In late December 2019, the World Health Organization (WHO) picked up on a new report indicating that “viral pneumonia” had developed a cluster in Wuhan of China's Hubei province and began monitoring the situation. WHO tweeted about the cluster on January 4, 2021, after receiving further information from Chinese authorities. The next day, on January 5, WHO issued a Disease Outbreak News report.
The United States reported its first cases of COVID-19 on January 20, 2020. The situation was declared a public health emergency on January 31, 2020, by then-President Donald Trump. The U.S. Department of Health and Human Services (HHS) began announcing on March 30, 2020, “Operation Warp Speed” to develop a vaccine for this new, not-seen-before virus quickly.

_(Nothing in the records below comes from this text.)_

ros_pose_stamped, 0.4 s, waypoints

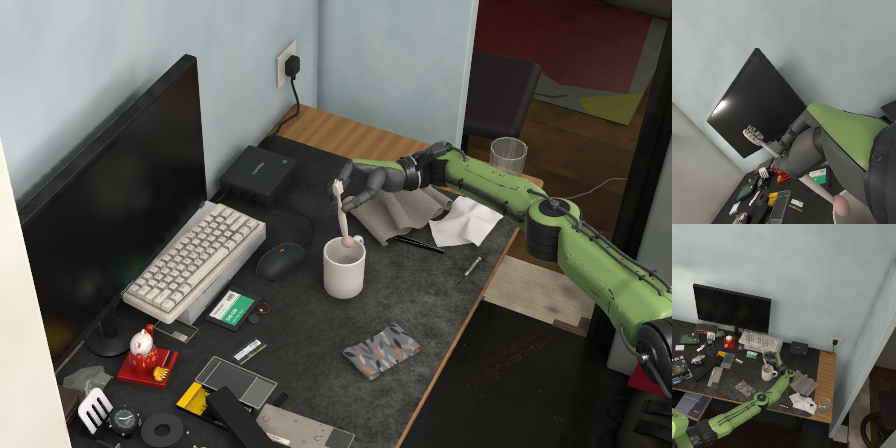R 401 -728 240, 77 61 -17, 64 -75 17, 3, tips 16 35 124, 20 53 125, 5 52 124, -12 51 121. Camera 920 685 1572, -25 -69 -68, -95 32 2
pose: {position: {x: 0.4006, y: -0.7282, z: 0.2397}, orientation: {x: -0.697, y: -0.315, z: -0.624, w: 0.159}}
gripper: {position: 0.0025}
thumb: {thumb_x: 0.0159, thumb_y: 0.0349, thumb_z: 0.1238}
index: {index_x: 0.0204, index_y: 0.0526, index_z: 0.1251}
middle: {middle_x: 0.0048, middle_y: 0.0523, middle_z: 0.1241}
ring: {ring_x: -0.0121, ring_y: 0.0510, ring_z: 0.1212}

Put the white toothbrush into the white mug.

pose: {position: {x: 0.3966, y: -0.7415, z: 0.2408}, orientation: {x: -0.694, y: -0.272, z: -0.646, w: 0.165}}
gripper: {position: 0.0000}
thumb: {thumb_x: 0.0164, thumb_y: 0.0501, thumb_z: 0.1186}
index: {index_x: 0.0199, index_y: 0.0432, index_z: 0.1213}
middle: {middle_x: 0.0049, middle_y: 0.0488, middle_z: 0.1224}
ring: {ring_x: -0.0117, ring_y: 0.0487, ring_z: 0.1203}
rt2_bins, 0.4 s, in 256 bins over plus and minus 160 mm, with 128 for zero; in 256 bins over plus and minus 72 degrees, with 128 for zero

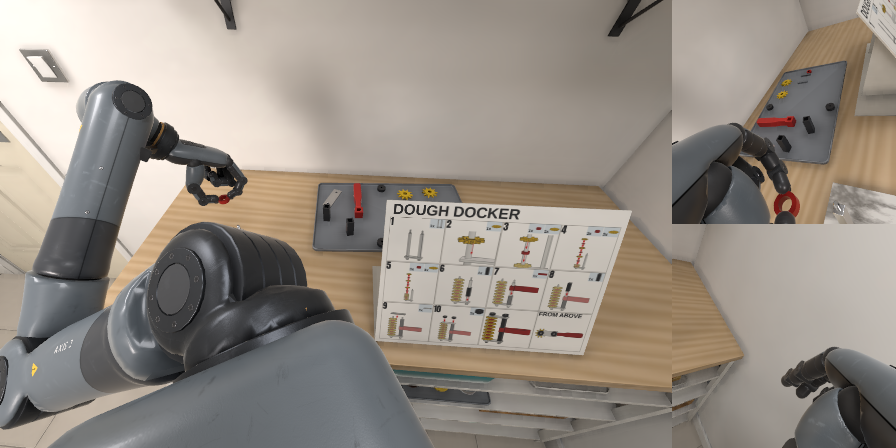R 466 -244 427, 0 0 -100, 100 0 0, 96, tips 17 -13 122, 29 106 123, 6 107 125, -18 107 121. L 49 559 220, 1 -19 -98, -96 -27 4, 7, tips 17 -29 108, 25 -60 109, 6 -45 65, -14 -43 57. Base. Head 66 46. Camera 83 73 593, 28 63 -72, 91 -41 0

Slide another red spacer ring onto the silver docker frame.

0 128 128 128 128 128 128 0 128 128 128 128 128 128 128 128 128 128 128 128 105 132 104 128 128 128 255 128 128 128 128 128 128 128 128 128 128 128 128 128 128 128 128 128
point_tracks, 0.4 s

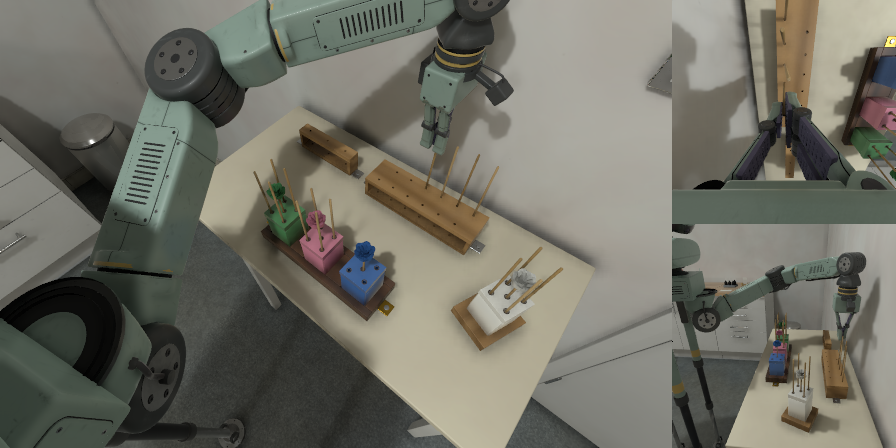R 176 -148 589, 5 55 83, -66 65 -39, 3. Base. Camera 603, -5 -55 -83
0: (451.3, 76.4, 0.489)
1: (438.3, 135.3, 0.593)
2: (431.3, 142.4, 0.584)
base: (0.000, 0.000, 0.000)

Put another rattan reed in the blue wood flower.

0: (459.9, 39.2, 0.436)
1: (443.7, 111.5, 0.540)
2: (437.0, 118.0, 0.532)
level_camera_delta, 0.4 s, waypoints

This process, though, already had a head start. Previous incidents of SARS (2002-2004) and MERS (2014) had started the development process. In addition, both of these viruses are also coronaviruses, a family of viruses that typically attack the upper respiratory system. As such, research into these other coronaviruses laid the groundwork for the development of vaccines for COVID-19.
Using this already-gained knowledge, and with a largely-unacknowledged push from the Trump Administration, work on vaccines began in earnest immediately after the HHS announcements. Development continued through the Spring and into early Summer, with Moderna and Pfizer beginning testing on July 14 and August 12, respectively.
To assist with the human trials for the vaccines, $2.78 billion was provided by the U.S. Federal Government.
Emergency Use Authorization (EUA) was awarded to Pfizer on December 11. Moderna’s EUA followed a week later, on December 18.
Even before the March announcements, the U.S. Federal Government had been investing in the vaccine process. For the years of 2000-2019, the U.S. National Institutes of Health (NIH) had poured $17.2 billion into the development of vaccines for various coronaviruses and others. These funds were used to research vaccine technologies to prepare for the next “big event,” such as COVID-19.
Since 2016, the Biomedical Research and Development Authority (BARDA) has been appropriated hundreds of millions of dollars by Congress to develop infrastructure to develop vaccines in the event of pandemic flu quickly. While the flu is different from COVID-19, they are both caused by viruses, leading to the possible conclusion that BARDA’s preparation for a pandemic flu event could have aided in the rapid development of vaccines for COVID-19.
As of May 2021, the Congressional Budget Office (CBO) estimated that BARDA had already spent $19.3 billion on the development of vaccines for COVID-19 in addition to the preparations for a pandemic flu event. However, Lisa Cornish of devex.com projected that this figure could have been as high as $39.5 billion.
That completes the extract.